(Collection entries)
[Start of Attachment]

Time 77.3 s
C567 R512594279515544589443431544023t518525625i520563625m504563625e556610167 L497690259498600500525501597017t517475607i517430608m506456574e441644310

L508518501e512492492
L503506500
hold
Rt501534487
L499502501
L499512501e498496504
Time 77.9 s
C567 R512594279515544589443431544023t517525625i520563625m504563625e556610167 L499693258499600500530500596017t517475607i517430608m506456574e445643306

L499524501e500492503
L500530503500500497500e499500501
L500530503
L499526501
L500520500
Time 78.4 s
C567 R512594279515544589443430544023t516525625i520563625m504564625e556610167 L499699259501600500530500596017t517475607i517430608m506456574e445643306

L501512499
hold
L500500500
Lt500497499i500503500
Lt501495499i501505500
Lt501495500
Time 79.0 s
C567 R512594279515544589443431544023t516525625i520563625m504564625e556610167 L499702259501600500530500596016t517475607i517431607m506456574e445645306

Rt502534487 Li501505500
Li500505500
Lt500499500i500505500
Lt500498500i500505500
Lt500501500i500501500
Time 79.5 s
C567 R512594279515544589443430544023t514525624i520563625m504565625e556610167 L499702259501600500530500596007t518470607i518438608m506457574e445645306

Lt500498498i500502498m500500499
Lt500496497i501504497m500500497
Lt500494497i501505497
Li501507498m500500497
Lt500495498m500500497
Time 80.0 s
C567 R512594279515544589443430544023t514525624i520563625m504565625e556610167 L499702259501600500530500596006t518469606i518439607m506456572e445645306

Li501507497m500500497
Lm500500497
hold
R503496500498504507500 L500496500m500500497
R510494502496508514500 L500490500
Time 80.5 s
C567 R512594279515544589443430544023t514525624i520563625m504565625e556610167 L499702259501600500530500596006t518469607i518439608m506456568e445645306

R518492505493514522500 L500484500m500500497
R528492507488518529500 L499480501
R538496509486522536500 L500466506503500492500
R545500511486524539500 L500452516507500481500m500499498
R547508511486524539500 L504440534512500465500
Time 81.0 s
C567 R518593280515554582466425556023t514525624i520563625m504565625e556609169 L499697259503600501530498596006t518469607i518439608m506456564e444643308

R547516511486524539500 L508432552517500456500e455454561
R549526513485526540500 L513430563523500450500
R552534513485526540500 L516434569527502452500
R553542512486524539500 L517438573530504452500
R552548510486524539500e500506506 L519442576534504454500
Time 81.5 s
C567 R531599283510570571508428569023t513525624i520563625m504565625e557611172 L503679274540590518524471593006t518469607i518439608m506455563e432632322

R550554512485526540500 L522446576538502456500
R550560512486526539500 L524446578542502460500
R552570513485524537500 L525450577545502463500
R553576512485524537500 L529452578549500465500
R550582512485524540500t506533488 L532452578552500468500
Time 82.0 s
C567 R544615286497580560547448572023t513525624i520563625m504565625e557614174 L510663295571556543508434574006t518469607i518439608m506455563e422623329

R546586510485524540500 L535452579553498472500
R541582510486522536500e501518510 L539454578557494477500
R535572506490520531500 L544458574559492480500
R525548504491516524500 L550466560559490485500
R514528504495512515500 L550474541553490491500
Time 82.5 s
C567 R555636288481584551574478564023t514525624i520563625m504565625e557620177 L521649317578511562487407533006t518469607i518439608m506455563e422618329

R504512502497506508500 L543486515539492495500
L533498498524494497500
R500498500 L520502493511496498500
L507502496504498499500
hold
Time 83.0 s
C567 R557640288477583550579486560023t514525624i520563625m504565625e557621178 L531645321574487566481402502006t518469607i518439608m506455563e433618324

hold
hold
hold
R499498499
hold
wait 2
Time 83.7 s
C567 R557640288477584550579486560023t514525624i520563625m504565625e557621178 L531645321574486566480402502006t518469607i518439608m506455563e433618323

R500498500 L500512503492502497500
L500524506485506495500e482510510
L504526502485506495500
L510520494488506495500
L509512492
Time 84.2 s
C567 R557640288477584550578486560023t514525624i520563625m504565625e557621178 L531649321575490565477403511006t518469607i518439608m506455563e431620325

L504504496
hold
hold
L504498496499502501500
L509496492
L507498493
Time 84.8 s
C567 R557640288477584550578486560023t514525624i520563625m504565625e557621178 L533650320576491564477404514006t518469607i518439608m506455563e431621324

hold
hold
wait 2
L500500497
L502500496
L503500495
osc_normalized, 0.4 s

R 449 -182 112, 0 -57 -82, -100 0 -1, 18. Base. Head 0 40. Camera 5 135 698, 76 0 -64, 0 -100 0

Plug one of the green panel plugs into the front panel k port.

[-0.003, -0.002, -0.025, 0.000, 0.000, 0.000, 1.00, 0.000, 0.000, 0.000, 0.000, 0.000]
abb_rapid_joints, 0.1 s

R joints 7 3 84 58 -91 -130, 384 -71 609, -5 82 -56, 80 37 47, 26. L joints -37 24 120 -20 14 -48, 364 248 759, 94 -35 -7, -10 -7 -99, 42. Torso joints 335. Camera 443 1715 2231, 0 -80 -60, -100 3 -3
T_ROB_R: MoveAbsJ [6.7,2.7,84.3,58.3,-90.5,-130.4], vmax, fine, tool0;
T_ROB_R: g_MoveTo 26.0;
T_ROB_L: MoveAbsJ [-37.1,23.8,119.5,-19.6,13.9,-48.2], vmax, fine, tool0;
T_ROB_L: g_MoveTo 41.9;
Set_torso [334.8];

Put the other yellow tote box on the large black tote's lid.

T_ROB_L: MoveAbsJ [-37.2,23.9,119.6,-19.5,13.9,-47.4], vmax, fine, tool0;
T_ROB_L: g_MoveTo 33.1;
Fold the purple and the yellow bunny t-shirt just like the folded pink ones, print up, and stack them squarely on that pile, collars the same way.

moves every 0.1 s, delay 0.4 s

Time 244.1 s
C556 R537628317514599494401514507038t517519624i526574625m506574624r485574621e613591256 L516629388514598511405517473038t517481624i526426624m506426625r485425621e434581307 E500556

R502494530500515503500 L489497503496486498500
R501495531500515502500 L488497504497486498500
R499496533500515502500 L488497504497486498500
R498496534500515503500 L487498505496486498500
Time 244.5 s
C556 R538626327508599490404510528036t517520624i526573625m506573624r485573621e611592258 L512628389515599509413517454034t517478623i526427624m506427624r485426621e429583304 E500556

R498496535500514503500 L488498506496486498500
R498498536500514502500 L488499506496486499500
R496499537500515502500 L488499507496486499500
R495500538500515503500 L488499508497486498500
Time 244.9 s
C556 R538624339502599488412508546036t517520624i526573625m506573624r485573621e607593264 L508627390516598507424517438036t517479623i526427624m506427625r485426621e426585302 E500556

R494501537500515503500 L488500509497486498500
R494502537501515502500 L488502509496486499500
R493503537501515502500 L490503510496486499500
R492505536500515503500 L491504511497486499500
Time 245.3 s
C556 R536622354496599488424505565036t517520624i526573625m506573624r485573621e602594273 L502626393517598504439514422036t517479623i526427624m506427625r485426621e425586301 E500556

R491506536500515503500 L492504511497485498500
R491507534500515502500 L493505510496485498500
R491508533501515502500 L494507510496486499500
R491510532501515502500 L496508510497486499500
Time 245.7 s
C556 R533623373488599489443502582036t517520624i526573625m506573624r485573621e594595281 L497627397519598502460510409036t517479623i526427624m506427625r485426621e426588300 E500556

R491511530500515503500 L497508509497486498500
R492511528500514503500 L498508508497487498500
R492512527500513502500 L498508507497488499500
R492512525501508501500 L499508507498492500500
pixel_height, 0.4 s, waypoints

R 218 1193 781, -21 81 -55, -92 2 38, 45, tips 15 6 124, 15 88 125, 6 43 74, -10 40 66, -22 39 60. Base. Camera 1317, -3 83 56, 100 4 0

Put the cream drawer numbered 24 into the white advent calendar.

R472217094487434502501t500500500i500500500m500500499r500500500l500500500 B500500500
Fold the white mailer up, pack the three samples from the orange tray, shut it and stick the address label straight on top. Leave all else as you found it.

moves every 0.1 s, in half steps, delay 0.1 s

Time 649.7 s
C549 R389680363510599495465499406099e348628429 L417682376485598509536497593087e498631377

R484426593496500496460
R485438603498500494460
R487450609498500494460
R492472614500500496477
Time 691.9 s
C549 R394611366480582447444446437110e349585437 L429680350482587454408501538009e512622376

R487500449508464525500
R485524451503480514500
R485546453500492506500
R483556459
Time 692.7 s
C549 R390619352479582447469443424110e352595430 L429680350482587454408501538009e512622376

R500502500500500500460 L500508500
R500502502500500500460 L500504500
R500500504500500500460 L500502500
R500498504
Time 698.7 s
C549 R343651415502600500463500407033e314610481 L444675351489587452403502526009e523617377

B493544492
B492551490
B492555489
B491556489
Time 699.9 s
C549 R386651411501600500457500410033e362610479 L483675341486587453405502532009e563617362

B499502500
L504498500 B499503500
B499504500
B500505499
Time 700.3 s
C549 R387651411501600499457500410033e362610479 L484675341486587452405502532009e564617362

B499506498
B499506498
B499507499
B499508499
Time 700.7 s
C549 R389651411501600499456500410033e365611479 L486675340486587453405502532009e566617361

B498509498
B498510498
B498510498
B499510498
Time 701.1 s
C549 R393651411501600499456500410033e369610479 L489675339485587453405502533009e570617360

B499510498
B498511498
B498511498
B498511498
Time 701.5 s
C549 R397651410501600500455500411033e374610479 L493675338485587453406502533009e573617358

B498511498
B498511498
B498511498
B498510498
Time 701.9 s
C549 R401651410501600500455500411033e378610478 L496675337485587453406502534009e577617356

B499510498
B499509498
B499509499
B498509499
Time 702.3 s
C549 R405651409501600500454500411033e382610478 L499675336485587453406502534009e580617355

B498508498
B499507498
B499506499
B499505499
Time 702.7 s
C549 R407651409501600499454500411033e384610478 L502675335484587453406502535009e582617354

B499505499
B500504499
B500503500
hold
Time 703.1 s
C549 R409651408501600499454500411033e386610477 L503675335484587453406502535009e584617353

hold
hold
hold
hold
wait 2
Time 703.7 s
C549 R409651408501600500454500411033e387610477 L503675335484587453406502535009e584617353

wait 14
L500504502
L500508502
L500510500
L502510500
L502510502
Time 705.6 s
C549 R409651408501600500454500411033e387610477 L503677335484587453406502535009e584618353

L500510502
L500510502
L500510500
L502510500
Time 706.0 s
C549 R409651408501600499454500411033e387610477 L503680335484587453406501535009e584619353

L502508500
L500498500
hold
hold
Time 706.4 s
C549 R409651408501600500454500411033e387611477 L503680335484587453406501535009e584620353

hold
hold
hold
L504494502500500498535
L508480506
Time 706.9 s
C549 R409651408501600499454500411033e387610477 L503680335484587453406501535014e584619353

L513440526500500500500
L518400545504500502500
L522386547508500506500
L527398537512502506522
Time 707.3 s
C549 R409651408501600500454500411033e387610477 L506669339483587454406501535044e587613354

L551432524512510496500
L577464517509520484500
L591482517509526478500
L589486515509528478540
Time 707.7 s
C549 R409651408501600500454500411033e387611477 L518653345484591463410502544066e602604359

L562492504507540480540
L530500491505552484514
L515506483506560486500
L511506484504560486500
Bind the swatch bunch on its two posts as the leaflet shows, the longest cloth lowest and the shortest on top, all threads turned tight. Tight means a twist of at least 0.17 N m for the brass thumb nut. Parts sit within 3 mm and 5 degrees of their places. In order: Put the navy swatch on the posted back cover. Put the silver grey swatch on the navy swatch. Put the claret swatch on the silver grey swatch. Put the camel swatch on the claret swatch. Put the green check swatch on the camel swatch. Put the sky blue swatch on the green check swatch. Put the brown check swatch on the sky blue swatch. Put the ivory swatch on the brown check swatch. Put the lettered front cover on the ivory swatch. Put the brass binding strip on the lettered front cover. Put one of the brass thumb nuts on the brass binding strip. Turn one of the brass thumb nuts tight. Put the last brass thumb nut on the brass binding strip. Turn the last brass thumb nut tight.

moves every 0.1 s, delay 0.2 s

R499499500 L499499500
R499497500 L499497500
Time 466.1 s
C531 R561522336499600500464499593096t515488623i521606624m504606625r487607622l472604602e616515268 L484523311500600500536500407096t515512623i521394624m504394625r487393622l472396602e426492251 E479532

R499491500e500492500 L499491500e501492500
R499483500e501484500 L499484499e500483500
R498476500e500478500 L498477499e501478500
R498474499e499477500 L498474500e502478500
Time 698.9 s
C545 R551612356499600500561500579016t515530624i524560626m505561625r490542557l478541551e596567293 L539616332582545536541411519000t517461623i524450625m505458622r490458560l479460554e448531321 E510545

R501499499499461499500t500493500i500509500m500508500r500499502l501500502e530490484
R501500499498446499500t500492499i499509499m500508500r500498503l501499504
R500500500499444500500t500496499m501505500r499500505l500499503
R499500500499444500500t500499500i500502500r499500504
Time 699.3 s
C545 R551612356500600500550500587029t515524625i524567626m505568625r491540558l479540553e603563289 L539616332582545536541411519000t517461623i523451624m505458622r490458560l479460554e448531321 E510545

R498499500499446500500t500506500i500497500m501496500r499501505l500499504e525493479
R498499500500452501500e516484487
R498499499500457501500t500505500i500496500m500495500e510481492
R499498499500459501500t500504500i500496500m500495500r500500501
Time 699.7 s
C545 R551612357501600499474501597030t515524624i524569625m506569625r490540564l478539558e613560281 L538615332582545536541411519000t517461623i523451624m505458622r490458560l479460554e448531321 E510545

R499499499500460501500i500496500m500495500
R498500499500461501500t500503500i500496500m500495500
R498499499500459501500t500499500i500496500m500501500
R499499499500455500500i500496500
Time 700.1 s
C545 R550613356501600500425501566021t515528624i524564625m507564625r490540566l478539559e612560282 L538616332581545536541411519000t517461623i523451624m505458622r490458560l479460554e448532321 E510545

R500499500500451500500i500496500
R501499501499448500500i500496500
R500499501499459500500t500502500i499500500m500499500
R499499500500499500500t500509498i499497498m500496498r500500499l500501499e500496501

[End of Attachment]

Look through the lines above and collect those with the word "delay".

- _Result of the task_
moves every 0.1 s, delay 0.4 s
moves every 0.1 s, in half steps, delay 0.1 s
moves every 0.1 s, delay 0.2 s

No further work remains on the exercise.